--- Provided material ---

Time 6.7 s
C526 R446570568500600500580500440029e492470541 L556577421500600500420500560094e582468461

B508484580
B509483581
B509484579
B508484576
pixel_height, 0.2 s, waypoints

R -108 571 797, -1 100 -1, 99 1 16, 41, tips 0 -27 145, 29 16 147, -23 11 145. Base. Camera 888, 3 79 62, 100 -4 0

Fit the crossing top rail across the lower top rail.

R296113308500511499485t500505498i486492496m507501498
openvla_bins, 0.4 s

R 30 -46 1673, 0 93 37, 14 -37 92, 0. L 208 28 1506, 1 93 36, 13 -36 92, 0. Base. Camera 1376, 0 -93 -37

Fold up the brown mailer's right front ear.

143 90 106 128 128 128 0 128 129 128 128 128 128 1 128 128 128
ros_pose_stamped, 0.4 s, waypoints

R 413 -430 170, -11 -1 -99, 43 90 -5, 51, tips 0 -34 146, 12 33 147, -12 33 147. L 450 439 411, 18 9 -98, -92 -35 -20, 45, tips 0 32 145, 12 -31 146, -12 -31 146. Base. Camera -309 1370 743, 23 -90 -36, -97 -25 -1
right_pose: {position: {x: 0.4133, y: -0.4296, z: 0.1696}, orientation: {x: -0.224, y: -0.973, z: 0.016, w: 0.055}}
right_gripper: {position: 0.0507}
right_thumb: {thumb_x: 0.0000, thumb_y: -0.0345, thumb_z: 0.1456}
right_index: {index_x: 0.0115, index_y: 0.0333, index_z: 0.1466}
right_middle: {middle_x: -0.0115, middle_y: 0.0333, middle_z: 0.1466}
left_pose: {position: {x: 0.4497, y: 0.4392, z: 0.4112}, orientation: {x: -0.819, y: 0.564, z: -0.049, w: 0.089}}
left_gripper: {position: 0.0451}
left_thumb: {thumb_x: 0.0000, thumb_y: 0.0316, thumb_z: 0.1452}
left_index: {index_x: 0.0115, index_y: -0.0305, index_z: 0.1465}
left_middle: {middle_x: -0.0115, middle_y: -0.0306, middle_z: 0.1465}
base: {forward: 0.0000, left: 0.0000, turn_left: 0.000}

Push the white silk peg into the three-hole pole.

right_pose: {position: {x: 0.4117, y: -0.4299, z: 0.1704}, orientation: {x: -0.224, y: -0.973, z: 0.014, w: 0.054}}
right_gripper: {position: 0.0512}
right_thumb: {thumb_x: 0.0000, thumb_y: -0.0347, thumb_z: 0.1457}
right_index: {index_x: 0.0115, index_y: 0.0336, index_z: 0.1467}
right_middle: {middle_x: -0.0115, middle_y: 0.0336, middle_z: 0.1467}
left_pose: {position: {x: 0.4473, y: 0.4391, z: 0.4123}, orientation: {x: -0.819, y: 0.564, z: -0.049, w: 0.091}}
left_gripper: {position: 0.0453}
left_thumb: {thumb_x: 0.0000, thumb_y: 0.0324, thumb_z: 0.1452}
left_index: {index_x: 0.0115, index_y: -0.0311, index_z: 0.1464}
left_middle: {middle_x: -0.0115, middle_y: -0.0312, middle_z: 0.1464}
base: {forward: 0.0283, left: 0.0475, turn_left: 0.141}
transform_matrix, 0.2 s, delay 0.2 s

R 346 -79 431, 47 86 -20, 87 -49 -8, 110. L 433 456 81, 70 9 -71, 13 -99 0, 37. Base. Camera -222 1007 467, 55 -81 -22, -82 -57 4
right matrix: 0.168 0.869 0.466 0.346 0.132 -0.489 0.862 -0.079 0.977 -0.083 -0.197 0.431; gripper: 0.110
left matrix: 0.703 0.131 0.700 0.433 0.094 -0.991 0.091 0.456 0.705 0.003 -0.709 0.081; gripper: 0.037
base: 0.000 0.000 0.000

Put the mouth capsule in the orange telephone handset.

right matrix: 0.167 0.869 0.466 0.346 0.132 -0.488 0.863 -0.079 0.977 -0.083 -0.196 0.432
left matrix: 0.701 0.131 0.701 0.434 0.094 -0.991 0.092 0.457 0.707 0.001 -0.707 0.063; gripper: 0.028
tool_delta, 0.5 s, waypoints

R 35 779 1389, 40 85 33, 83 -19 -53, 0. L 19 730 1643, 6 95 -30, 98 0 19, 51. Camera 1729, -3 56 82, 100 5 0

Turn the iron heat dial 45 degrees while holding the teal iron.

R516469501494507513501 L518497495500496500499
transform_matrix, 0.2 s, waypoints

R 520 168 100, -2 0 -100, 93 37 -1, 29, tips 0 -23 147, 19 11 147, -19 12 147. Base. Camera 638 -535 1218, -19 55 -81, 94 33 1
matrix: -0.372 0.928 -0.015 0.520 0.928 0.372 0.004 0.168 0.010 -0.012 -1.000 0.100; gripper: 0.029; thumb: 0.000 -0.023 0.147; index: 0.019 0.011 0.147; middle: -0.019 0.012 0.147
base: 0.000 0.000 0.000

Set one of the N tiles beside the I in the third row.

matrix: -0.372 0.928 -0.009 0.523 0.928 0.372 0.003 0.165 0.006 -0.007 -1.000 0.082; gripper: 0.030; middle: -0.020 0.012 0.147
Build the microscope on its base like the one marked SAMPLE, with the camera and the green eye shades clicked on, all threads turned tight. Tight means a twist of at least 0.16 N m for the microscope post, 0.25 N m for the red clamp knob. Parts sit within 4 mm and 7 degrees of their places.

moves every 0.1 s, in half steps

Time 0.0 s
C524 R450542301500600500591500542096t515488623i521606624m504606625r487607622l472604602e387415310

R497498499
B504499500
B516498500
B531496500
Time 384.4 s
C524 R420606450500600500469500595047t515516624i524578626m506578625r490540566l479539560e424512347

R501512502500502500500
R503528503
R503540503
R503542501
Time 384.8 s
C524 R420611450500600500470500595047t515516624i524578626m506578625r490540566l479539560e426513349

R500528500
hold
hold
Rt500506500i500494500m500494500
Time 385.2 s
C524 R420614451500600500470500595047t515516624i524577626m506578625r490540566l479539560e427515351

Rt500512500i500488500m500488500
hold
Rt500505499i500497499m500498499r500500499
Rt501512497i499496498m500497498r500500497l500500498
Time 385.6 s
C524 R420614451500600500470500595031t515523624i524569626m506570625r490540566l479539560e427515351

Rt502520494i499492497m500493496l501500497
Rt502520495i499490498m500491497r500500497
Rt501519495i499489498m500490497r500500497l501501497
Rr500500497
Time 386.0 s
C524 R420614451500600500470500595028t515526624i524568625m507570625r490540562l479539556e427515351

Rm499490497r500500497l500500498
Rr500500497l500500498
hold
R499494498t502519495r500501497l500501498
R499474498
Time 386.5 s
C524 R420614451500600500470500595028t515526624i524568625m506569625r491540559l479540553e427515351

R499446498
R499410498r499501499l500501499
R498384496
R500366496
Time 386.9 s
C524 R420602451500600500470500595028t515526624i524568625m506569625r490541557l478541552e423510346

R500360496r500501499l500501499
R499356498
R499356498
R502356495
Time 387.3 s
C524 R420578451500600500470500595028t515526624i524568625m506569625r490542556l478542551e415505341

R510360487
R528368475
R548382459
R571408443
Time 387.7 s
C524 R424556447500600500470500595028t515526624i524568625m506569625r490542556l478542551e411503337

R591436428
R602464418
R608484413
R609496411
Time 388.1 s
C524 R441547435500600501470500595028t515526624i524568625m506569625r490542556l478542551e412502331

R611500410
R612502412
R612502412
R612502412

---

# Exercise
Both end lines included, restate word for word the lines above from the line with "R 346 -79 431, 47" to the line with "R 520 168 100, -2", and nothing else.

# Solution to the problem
R 346 -79 431, 47 86 -20, 87 -49 -8, 110. L 433 456 81, 70 9 -71, 13 -99 0, 37. Base. Camera -222 1007 467, 55 -81 -22, -82 -57 4
right matrix: 0.168 0.869 0.466 0.346 0.132 -0.489 0.862 -0.079 0.977 -0.083 -0.197 0.431; gripper: 0.110
left matrix: 0.703 0.131 0.700 0.433 0.094 -0.991 0.091 0.456 0.705 0.003 -0.709 0.081; gripper: 0.037
base: 0.000 0.000 0.000

Put the mouth capsule in the orange telephone handset.

right matrix: 0.167 0.869 0.466 0.346 0.132 -0.488 0.863 -0.079 0.977 -0.083 -0.196 0.432
left matrix: 0.701 0.131 0.701 0.434 0.094 -0.991 0.092 0.457 0.707 0.001 -0.707 0.063; gripper: 0.028
tool_delta, 0.5 s, waypoints

R 35 779 1389, 40 85 33, 83 -19 -53, 0. L 19 730 1643, 6 95 -30, 98 0 19, 51. Camera 1729, -3 56 82, 100 5 0

Turn the iron heat dial 45 degrees while holding the teal iron.

R516469501494507513501 L518497495500496500499
transform_matrix, 0.2 s, waypoints

R 520 168 100, -2 0 -100, 93 37 -1, 29, tips 0 -23 147, 19 11 147, -19 12 147. Base. Camera 638 -535 1218, -19 55 -81, 94 33 1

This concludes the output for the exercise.